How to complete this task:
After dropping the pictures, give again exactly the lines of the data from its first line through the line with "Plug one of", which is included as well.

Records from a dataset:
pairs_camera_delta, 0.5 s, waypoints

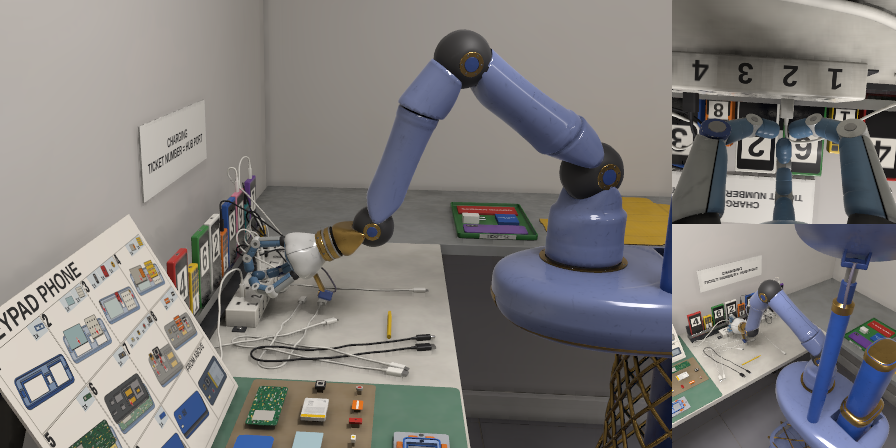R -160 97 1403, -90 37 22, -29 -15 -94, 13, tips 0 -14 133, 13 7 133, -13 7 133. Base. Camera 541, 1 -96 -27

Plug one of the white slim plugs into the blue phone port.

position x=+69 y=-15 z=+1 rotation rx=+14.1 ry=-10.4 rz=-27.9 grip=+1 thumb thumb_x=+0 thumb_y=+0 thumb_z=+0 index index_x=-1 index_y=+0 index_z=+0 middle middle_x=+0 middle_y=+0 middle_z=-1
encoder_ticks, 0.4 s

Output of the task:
pairs_camera_delta, 0.5 s, waypoints

R -160 97 1403, -90 37 22, -29 -15 -94, 13, tips 0 -14 133, 13 7 133, -13 7 133. Base. Camera 541, 1 -96 -27

Plug one of the white slim plugs into the blue phone port.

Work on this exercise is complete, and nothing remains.